Coinbase is currently looking into the processes involved in acquiring banking licenses. The Wall Street Journal reports that an undisclosed source revealed that the exchange engaged in conversations with members of the US Office of the Comptroller of the Currency in earlier this year:

“Coinbase Inc and another cryptocurrency firm talked to US regulators about the possibility of obtaining banking licenses, a move that would allow the startups to broaden the types of products they offer.”

Additional Coinbase services

Coinbase has been expanding its services this year to become more than just an exchange. Its commerce API or its “PayPal-like service”, was released in February. Merchants could quickly implement cryptocurrencies as a payment method supporting BitcoinBitcoin CashEthereum, and Litecoin. The platform adds a “PayPal-like” button to e-commerce sites allowing streamlined payments straight to the vendor’s wallet.
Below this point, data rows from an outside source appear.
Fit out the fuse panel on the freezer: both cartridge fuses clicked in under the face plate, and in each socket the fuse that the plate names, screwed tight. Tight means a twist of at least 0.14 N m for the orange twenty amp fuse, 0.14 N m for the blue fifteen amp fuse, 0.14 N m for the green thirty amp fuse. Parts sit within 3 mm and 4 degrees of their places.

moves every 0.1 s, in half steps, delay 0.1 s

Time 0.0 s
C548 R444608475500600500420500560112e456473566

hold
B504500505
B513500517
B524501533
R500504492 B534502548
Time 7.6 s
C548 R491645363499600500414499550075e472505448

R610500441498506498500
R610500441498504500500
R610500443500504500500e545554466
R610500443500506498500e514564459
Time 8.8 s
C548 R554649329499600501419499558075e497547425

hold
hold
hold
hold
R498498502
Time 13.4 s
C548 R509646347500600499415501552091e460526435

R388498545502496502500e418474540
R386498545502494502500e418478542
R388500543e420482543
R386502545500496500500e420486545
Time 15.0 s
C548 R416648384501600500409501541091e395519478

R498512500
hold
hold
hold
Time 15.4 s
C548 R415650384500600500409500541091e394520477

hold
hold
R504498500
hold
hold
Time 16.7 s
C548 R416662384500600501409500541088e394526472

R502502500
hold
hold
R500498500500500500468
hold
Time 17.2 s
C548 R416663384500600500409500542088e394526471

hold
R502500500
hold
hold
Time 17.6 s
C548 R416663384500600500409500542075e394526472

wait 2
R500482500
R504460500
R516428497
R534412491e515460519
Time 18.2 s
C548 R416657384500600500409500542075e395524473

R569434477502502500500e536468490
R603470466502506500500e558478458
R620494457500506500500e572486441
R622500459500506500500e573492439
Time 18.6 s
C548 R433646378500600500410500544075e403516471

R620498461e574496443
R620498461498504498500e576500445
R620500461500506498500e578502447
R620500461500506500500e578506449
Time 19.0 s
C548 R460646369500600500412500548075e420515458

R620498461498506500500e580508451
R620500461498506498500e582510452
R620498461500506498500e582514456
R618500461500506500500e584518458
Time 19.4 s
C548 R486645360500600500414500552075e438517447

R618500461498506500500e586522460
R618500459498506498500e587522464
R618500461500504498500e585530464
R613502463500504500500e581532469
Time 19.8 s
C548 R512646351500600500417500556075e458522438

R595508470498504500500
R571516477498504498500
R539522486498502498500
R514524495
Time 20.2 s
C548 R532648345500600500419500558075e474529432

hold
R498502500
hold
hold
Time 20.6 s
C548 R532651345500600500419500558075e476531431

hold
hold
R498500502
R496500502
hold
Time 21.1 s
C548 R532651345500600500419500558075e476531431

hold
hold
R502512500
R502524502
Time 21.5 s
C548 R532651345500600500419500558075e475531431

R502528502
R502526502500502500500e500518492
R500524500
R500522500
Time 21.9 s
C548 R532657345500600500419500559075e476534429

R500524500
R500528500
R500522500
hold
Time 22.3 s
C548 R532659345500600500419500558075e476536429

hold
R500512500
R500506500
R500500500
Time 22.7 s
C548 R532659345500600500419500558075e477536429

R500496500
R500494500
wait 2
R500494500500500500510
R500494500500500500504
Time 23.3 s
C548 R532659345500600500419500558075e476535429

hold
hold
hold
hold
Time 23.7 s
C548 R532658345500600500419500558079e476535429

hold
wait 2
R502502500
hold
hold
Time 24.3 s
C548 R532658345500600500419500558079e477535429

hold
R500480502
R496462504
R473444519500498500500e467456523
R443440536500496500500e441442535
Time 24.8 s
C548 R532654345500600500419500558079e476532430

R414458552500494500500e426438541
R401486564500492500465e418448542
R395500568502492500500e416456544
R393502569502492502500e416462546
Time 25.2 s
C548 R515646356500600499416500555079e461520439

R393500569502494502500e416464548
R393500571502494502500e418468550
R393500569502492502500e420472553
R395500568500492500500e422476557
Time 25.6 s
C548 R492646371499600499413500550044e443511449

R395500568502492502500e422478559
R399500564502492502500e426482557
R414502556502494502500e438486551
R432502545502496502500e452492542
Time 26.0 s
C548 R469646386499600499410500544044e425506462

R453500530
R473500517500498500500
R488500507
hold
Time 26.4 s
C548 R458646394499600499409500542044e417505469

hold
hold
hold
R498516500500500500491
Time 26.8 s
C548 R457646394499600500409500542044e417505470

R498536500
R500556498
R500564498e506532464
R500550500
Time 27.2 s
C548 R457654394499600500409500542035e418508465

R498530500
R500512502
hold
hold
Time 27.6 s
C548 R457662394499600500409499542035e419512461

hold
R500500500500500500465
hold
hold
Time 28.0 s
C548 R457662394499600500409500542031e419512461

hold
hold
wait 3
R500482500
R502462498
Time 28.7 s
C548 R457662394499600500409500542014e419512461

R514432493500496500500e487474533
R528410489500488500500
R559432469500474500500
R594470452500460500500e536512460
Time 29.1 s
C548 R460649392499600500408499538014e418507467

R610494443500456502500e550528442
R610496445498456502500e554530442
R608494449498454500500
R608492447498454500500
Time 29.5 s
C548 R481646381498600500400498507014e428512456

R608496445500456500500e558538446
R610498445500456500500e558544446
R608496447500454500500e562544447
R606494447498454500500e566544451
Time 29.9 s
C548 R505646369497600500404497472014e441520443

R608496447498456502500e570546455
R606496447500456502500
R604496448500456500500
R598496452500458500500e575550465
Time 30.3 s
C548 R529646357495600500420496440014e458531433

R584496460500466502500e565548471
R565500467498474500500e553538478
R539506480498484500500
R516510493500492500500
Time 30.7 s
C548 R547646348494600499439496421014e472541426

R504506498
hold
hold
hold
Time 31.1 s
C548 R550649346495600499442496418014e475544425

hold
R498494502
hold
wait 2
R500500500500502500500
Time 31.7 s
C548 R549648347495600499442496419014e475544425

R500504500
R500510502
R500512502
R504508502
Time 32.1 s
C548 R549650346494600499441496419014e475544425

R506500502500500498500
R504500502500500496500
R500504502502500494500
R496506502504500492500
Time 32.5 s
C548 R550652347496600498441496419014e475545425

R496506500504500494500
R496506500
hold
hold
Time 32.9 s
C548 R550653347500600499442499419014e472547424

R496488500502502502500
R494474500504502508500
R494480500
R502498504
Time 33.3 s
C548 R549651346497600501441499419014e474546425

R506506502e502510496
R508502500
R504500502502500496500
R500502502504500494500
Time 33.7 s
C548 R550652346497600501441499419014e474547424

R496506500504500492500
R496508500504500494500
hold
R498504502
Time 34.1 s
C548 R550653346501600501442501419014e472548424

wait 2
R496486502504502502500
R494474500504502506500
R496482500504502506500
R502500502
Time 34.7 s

Coinbase isn’t the only company to offer these types of services, with BitPay also letting customers pay in Bitcoin and Bitcoin Cash. With the volatility within the cryptocurrency market this year it may take more to encourage merchants to adopt this additional payment method.

Coinbase announced this month that it would be releasing its Coinbase Custody platform. The new product could entice institutional investors, it went on to explain: “The cryptocurrency market is maturing rapidly as more sophisticated institutional participants enter the space. In fact, in the past few months over 100 hedge funds were created that exclusively invest in and trade cryptocurrency. Some of the world’s largest financial institutions have also recently announced their plans to begin trading cryptocurrency.”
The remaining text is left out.